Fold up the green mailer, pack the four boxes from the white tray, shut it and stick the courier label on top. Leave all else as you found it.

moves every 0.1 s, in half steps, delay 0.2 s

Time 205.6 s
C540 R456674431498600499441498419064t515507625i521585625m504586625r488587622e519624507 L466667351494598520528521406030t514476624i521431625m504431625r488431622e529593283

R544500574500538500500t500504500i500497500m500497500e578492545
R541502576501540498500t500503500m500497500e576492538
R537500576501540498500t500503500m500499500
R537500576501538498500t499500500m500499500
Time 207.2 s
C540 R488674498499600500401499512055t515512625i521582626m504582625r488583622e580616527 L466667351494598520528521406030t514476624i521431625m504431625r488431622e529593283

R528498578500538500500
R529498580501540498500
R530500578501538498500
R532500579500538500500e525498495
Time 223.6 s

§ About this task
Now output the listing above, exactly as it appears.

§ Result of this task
Fold up the green mailer, pack the four boxes from the white tray, shut it and stick the courier label on top. Leave all else as you found it.

moves every 0.1 s, in half steps, delay 0.2 s

Time 205.6 s
C540 R456674431498600499441498419064t515507625i521585625m504586625r488587622e519624507 L466667351494598520528521406030t514476624i521431625m504431625r488431622e529593283

R544500574500538500500t500504500i500497500m500497500e578492545
R541502576501540498500t500503500m500497500e576492538
R537500576501540498500t500503500m500499500
R537500576501538498500t499500500m500499500
Time 207.2 s
C540 R488674498499600500401499512055t515512625i521582626m504582625r488583622e580616527 L466667351494598520528521406030t514476624i521431625m504431625r488431622e529593283

R528498578500538500500
R529498580501540498500
R530500578501538498500
R532500579500538500500e525498495
Time 223.6 s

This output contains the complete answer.